Extract links from a PDF
Drop a PDF and get every link out — clickable annotations, footnote URLs, and visible plain-text URLs. Returns a flat list with the page each link came from, ready to copy into a spreadsheet or feed into a checker.
Why this matters
Most PDF tools either dump the whole text (and you regex for URLs) or only see the clickable annotations (and miss the plain-text ones). ExtractFox reads the PDF the way a person does, so visible URLs and clickable links both come back, deduped, with the page number where each one appeared.
How it works
- Step 1Upload the PDF
Digital, scanned, or image-based PDFs all work. Up to 20 MB.
- Step 2Pick what to pull
All links (default), only external URLs, only email addresses, only links inside footnotes, or links per page.
- Step 3Export
Copy the list, or download as CSV / JSON. Each row carries the URL, the link text (if any), and the page number.
Sample output
Example: links from a 4-page research paper PDF
| url | link_text | page_number | type |
|---|---|---|---|
| https://arxiv.org/abs/2401.12345 | arxiv.org/abs/2401.12345 | 1 | plaintext |
| https://github.com/acme/research | github.com/acme/research | 1 | clickable |
| mailto:author@university.edu | author@university.edu | 1 | clickable |
| https://doi.org/10.1145/3456789.3456790 | [14] | 4 | clickable |
| https://example.org/dataset | example.org/dataset | 4 | plaintext |
Frequently asked questions
How do I extract links from a PDF?+
Upload the PDF here, pick a mode (all links, external only, emails, footnote links, or grouped by page), and click Extract. Download as CSV or JSON.
Does it find plain-text URLs, or only clickable ones?+
Both. Most PDF link tools only read the clickable annotations baked into the file. ExtractFox reads the visible text too, so URLs that someone typed in but never made clickable still come through.
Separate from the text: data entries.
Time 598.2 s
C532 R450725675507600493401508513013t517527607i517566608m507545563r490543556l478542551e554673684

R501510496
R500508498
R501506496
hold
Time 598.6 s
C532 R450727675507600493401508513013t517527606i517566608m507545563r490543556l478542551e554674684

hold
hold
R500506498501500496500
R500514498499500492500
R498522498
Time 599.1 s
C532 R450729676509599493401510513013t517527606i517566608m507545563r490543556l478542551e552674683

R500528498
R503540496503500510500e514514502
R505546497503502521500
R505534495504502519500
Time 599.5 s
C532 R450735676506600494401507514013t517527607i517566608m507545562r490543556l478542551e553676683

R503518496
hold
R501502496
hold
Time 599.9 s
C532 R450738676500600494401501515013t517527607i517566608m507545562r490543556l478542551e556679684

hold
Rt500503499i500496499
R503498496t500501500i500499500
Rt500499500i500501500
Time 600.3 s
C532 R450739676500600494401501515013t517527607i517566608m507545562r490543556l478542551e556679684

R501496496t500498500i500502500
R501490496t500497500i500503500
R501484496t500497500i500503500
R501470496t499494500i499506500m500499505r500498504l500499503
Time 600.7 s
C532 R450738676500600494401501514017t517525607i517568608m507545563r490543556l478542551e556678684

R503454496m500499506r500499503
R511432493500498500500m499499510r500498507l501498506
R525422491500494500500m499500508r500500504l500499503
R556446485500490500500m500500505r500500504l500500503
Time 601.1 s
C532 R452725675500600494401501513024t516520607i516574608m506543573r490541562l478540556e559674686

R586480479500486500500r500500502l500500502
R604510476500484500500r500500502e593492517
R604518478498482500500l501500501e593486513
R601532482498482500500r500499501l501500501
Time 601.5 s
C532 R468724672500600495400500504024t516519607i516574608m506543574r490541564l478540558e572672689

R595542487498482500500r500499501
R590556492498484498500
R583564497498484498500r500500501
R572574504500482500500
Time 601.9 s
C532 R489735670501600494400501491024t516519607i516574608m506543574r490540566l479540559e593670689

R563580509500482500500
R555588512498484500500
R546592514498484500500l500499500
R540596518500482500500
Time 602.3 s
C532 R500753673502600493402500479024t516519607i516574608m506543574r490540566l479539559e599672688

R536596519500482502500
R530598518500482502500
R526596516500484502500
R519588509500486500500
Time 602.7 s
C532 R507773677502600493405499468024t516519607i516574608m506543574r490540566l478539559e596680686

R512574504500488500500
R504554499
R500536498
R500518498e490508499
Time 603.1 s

Will it work on a scanned PDF?+
Yes. The model reads the page visually, so URLs in scanned documents are extracted the same way as URLs in digital PDFs. OCR happens automatically.
Can I get just the email addresses?+
Yes — pick the Email addresses only mode. It returns every email from both mailto: links and plain-text addresses, with the surrounding context.
How is this different from the PDF text extractor?+
The text extractor returns the document's full text. This one returns just the URLs (and their page numbers and link text), already deduped and structured.
What's the largest PDF this handles?+
20 MB per upload. For larger PDFs, split first or use the API which supports streaming larger files.